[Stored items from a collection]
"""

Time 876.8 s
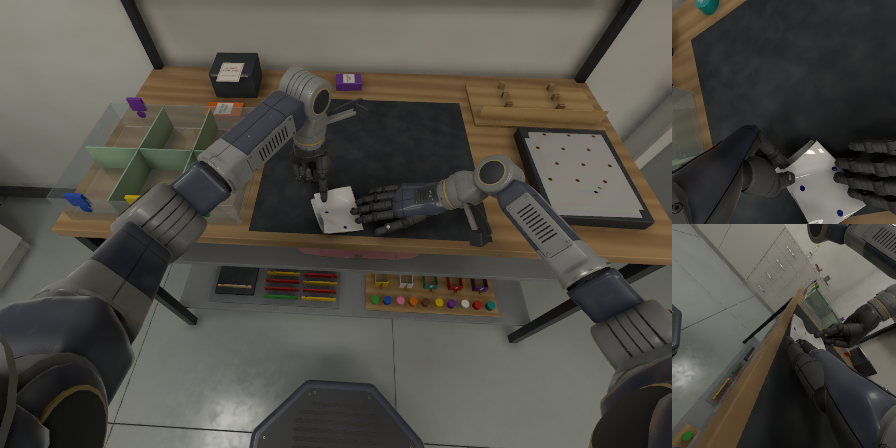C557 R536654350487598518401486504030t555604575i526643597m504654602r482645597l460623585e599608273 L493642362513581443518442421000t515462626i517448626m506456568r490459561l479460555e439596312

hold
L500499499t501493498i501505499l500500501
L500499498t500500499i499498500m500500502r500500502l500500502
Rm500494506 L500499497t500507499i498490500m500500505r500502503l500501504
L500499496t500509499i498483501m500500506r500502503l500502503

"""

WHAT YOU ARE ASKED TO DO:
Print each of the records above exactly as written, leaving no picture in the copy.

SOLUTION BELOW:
Time 876.8 s
C557 R536654350487598518401486504030t555604575i526643597m504654602r482645597l460623585e599608273 L493642362513581443518442421000t515462626i517448626m506456568r490459561l479460555e439596312

hold
L500499499t501493498i501505499l500500501
L500499498t500500499i499498500m500500502r500500502l500500502
Rm500494506 L500499497t500507499i498490500m500500505r500502503l500501504
L500499496t500509499i498483501m500500506r500502503l500502503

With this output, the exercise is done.